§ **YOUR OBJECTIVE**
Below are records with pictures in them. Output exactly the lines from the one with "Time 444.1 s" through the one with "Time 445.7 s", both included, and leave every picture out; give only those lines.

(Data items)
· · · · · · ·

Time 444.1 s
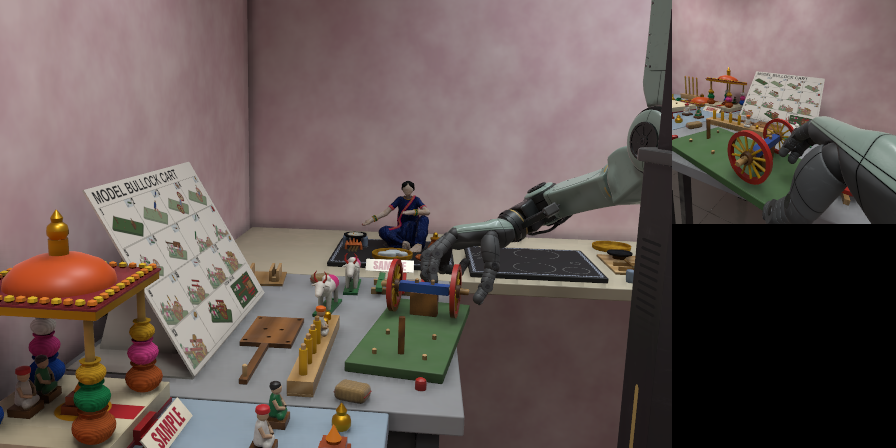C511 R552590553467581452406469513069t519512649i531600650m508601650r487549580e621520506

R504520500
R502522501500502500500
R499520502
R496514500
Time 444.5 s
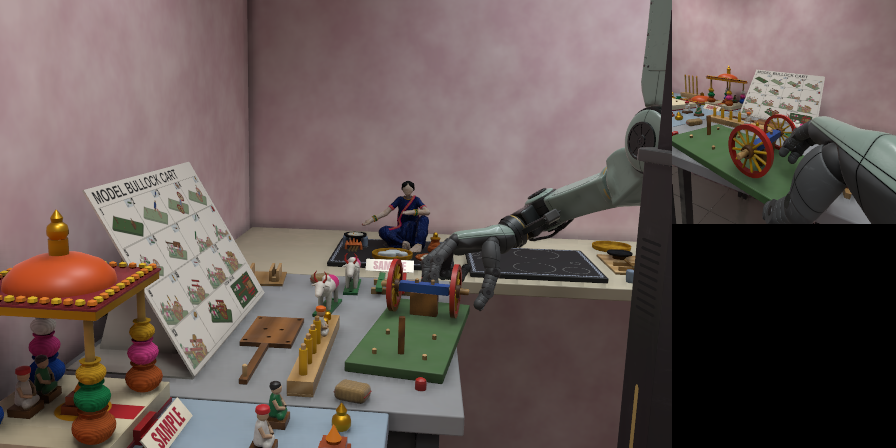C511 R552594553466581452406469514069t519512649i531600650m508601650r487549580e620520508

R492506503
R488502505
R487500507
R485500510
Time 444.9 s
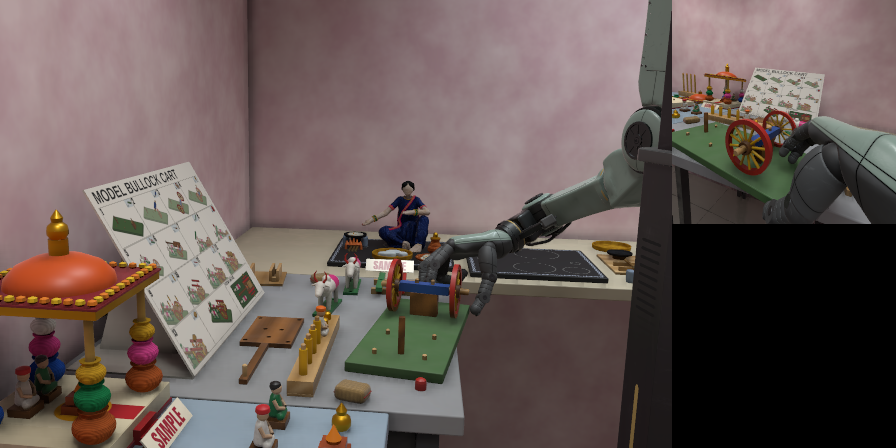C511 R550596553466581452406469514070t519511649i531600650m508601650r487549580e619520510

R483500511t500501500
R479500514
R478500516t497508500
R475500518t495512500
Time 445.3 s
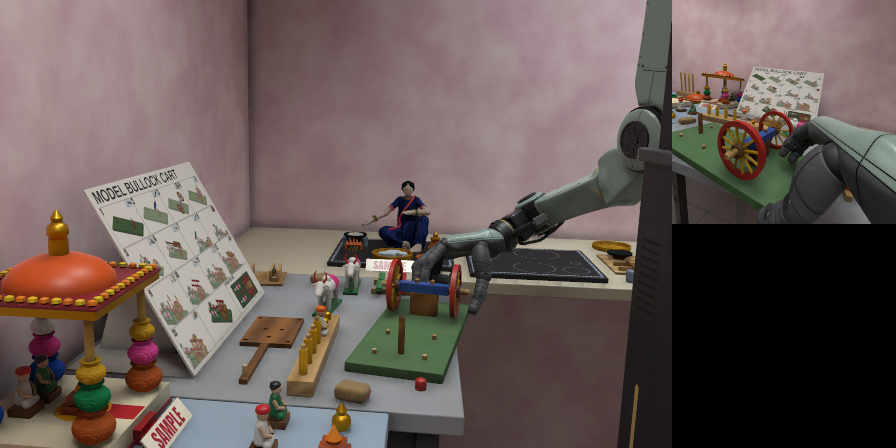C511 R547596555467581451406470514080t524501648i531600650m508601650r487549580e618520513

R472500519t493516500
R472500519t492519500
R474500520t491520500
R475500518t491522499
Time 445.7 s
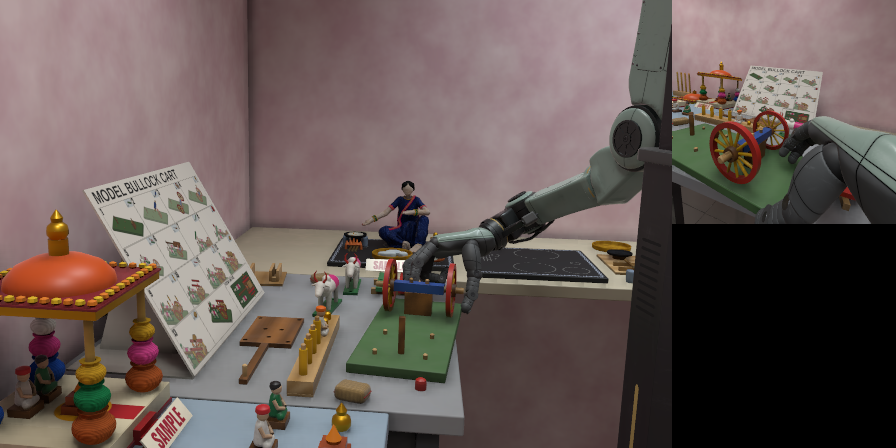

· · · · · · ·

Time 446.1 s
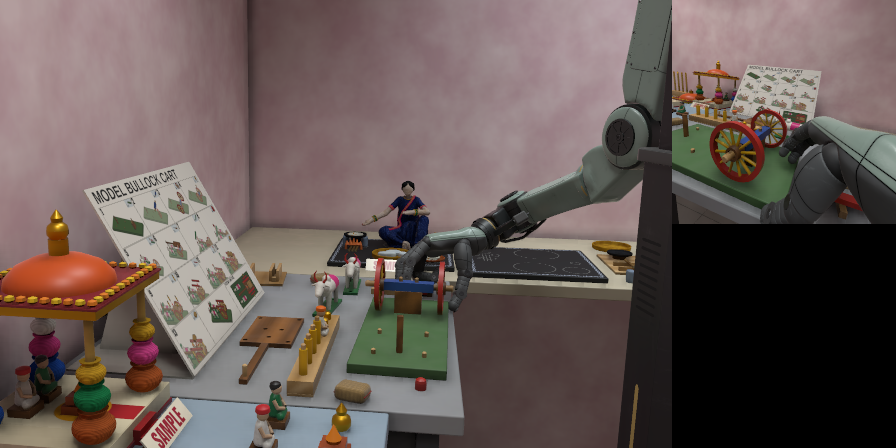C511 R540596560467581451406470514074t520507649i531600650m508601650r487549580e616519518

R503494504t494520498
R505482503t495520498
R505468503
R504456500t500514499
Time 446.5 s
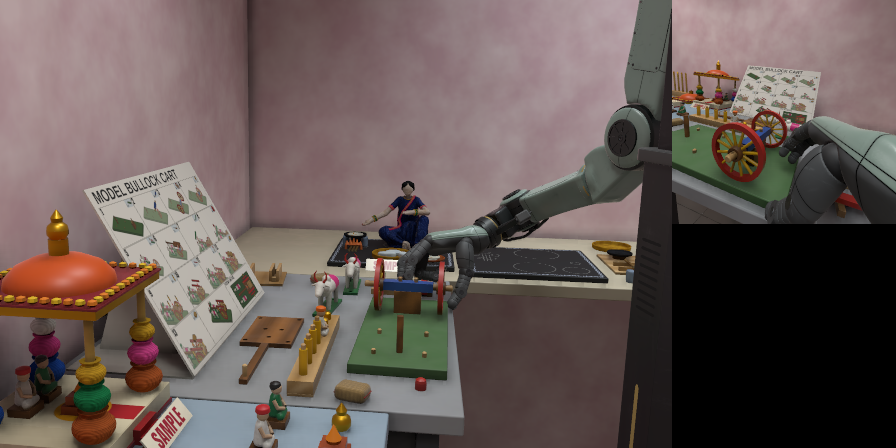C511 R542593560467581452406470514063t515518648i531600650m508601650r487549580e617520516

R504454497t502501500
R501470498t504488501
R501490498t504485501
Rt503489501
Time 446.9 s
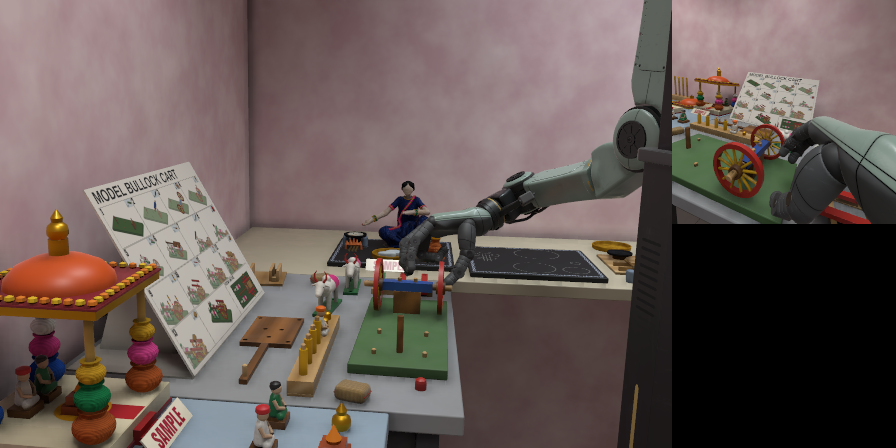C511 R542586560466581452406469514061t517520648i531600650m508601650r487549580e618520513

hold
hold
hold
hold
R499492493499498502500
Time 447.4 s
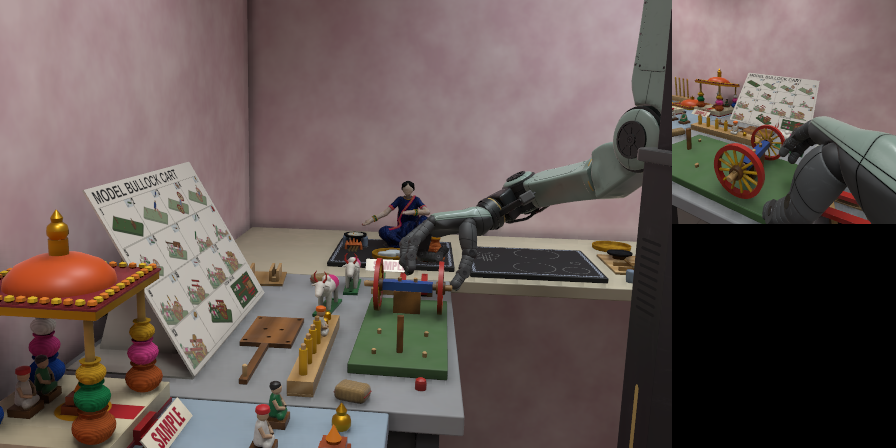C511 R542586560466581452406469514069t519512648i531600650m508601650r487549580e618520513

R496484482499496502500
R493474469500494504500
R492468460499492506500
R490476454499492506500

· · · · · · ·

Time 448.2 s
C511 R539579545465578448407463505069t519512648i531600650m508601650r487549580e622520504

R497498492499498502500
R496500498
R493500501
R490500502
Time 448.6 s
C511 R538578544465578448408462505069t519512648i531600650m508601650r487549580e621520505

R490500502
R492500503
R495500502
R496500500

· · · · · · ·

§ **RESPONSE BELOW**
Time 444.1 s
C511 R552590553467581452406469513069t519512649i531600650m508601650r487549580e621520506

R504520500
R502522501500502500500
R499520502
R496514500
Time 444.5 s
C511 R552594553466581452406469514069t519512649i531600650m508601650r487549580e620520508

R492506503
R488502505
R487500507
R485500510
Time 444.9 s
C511 R550596553466581452406469514070t519511649i531600650m508601650r487549580e619520510

R483500511t500501500
R479500514
R478500516t497508500
R475500518t495512500
Time 445.3 s
C511 R547596555467581451406470514080t524501648i531600650m508601650r487549580e618520513

R472500519t493516500
R472500519t492519500
R474500520t491520500
R475500518t491522499
Time 445.7 s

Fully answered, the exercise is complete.